RESULTS: Cohen's kappa (0.78) indicated substantial agreement (87.3%) between the telephone interview group categorization and diagnosis after the gynaecological examination. A discriminant function analysis yielded one significant function: Friedrich's first two criteria correctly classified 84.2% of cases, accounting for 76.0% of group membership variance. Of note, those in the other genital pain group were most likely to have received an incorrect diagnosis following the telephone interview (P < 0.001). Paired-samples t tests showed that those with pain reported lower pain intensity during the gynaecological examination than during intercourse (P < 0.001) and that intercourse pain was not necessarily related to pain during the examination. However, many participants (72.8%) indicated that the pain elicited during the cotton swab test was similar to the pain they felt with intercourse.
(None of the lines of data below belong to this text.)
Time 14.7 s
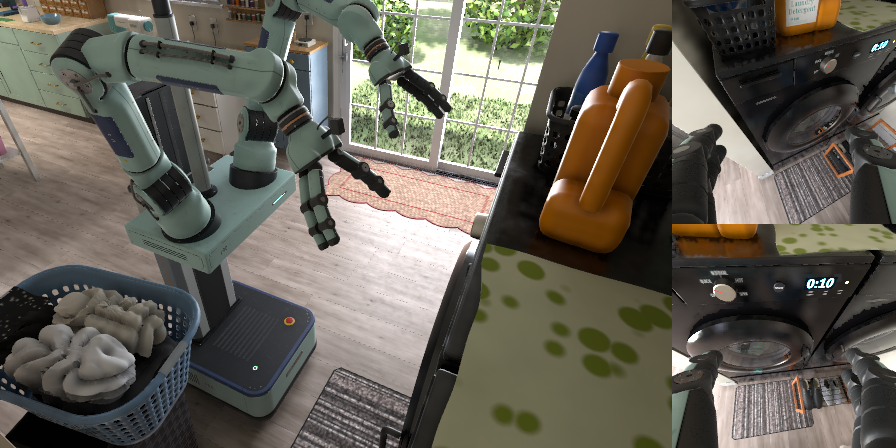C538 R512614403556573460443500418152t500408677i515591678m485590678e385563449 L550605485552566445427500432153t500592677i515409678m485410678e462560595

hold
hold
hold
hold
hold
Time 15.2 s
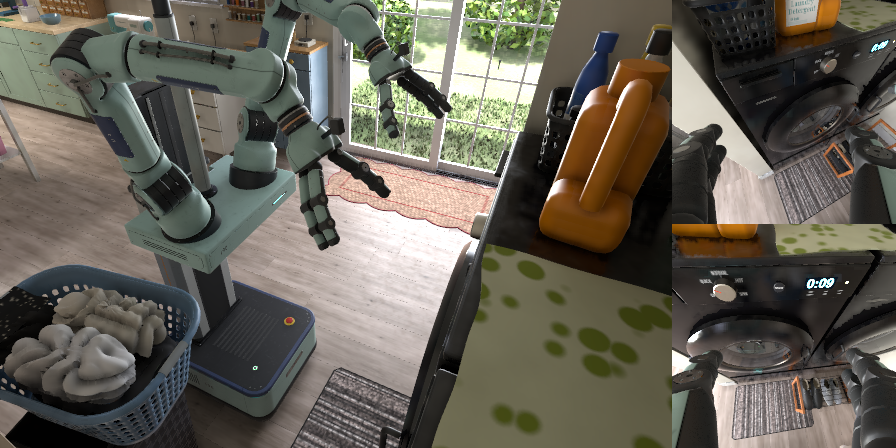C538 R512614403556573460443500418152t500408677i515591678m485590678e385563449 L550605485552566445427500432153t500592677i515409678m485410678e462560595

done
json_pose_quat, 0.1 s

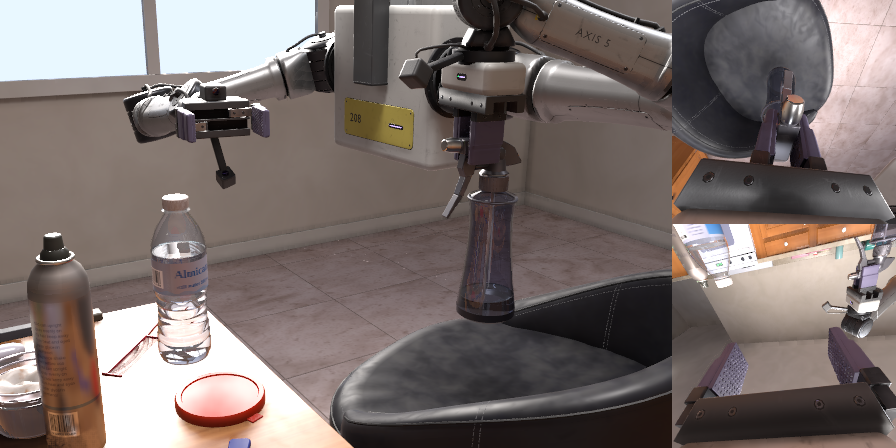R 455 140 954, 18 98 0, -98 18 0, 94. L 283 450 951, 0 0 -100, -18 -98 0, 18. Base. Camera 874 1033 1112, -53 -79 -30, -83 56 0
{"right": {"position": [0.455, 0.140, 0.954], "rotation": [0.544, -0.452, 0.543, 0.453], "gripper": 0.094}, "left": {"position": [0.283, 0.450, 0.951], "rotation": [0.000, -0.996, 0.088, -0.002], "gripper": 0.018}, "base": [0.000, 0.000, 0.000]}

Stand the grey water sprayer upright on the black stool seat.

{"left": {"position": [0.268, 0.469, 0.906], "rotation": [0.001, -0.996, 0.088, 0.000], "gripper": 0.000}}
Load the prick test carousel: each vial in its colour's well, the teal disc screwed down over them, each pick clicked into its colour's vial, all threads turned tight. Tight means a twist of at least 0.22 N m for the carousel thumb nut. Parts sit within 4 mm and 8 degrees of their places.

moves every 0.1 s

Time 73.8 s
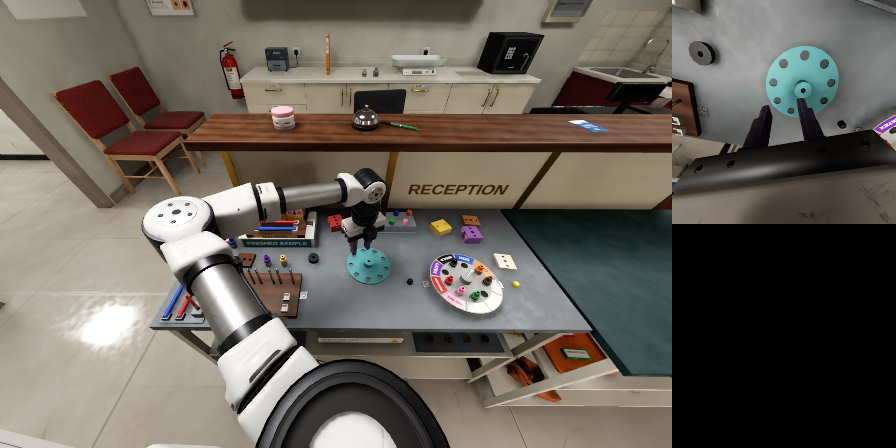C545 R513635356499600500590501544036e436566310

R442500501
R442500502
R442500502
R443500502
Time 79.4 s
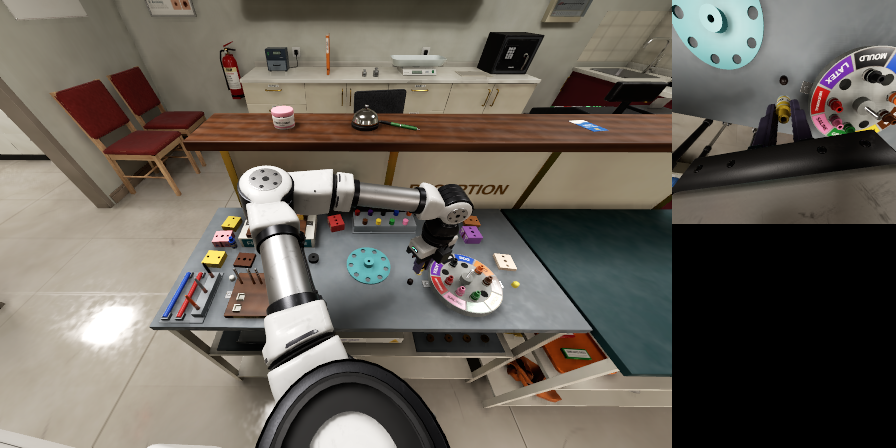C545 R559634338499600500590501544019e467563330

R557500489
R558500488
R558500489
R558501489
CONCLUSION: These results support the use of a targeted clinical interview and the evaluation of vestibular pain during sexual activity and the gynaecological examination for diagnosing PVD. Caution should be exercised when a patient presents with genital pain symptoms other than those typically observed in PVD. Furthermore, the cotton swab test may underestimate the degree of pain regularly experienced.